Wednesday 2 February 2011

Indie Rockers Can Swear Too - #4 - Wilco

Wonder if anyone has ever been to A&E after burning themselves by burning a flag. Smash the state!

Music can be like a life yardstick sometimes. You can peg memories onto songs, albums or musical movements and know that forever and a day those notes will make you instantly recall something or another. Happy and sad, meaningful and inconsequential. It really can be quite powerful. For me, I still can't hear 'Wannabe' without wanting to be 10 again sliding on my knees around the local disco with the girls looking on adoringly. I think it was adoring glances, I didn't really have any concept of reading emotions back then. They were probably thinking "He's going to ruin his trousers doing that. The child." Still, you know what I'm getting at here.

Today's swear song, for quite a long time, reminded me of being naked. Yes, I know. Grotesque. Still, read on and all will become clear. Like, erm, how clear you can see once the rain has gone.
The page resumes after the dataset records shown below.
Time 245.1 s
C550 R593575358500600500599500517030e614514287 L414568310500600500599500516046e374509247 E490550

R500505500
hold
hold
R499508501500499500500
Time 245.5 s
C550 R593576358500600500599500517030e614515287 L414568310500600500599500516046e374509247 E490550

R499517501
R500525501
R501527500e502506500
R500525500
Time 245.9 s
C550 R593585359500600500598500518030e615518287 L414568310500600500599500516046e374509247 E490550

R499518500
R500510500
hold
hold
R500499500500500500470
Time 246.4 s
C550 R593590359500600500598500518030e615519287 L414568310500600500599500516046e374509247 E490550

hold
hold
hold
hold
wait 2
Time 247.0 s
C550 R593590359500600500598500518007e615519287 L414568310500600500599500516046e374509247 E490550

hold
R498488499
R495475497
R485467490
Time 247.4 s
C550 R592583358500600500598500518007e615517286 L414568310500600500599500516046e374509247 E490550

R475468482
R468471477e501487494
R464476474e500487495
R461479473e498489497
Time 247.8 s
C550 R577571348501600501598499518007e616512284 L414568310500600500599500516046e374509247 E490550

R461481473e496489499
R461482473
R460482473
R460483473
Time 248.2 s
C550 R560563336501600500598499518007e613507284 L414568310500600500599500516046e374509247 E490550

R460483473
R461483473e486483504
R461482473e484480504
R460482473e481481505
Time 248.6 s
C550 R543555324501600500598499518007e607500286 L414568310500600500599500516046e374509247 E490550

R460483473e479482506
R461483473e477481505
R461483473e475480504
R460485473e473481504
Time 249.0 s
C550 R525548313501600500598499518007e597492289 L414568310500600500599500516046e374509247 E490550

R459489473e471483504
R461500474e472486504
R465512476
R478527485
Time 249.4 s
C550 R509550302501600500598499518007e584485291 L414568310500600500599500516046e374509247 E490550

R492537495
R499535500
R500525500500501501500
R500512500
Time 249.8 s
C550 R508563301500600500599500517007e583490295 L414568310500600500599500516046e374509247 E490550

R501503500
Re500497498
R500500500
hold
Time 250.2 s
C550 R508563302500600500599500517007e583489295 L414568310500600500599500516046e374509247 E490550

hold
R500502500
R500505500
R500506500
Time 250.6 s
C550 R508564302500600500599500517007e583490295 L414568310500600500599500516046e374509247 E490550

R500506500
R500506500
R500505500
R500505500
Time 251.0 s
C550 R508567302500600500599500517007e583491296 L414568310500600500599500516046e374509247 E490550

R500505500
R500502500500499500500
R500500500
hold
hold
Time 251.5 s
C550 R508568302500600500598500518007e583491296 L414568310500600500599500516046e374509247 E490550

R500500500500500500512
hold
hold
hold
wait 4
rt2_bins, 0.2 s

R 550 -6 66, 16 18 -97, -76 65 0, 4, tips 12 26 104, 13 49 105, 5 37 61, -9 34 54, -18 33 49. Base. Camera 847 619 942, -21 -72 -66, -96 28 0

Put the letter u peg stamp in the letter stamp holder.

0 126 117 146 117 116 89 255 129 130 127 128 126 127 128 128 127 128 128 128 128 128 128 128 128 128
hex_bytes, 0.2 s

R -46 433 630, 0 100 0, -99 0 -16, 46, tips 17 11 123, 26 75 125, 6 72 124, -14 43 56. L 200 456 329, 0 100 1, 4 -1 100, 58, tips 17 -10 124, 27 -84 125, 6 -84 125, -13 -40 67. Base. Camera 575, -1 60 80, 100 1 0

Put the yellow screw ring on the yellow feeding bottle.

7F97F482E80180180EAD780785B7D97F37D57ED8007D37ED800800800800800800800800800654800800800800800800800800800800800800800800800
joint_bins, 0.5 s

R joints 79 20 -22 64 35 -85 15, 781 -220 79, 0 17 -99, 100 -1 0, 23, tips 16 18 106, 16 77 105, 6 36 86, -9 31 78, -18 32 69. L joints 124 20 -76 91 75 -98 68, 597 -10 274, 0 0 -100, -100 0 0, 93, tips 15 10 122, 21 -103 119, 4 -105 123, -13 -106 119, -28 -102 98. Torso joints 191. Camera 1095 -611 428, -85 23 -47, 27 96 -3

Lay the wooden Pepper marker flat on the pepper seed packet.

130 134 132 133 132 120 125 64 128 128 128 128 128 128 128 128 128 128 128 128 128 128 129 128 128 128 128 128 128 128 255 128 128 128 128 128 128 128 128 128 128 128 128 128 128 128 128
4. Wilco - Ashes of American Flags


"All my lies are always wishes..."

'Yankee Hotel Foxtrot' is my favourite album of all time. I make no secret of it. I say that because I believe it to be faultless from start to finish and I'm still amazed by how every single second of it feels deliberate, considered. I bought 'Yankee...' when it was released in 2002 and for the first few months of my ownership, a weird pattern started emerging. For some reason or another I was struggling to find the time to listen to new CDs I had bought then. The only real window I had was when I was in the bath so this is what I did with 'Yankee...'. Thing was, for about a month I only listened to it in the bath and after a while the only thing I could associate the album with was, of course, bath times. Tweedy would chime in with some of his cryptic and coded lines and all I'd be thinking of would be lavender bubble bath and looking down at my exposed little beer gut and enormous appendage. In short, I nearly ruined this record with my ridiculous mental associations. With time, though, 'Ashes of American Flags' was the song that started to hook me in. I started listening to the song obsessively and then the record and before long, I didn't listen to anything else for the rest of the year.

A few years ago I use to have this recurring dream that was pretty interesting. It was more dramatic, in a dark way, actually but yeah, here's how it played out. In the dream, I'd be in an exam hall doing, guess what, an exam. Not alone, there'd be a whole load of people all doing the exam too. Anyway, I'd turn over the page and the only question on the paper read "Write out a song word for word overleaf. If you make any mistakes, your life will end." So, as I said pretty dark, isn't it? Simple rules really, write a song out, get it right and live. Ever since then I've often thought about what song I'd do if that situation ever occurred.* I'm now quite sure it would be 'Ashes of American Flags'. Simply beacause there aren't any records I know better than 'Yankee...' and no songs I love or have listened to more than 'Ashes..'. This song, for me, is the archetypal Jeff Tweedy lyric too. Obtuse and abstract to a point yet still catching you off guard now and then with stunningly simple lines that need no deciphering, "I know I would die if I could come back new," it doesn't get any plainer or remorseful than that.

As if it wasn't good enough anyway, there's also a great curse here. A curse that actually makes a beautifully poetic point. Listen out for it and then change all your forum signatures and engravings on your iPod. Go on, it'll make you look coolly detached and clever. I promise.

# of words - 1
Severity of words - The second worst one to youknowwhat
Manner of delivery - It's a good point.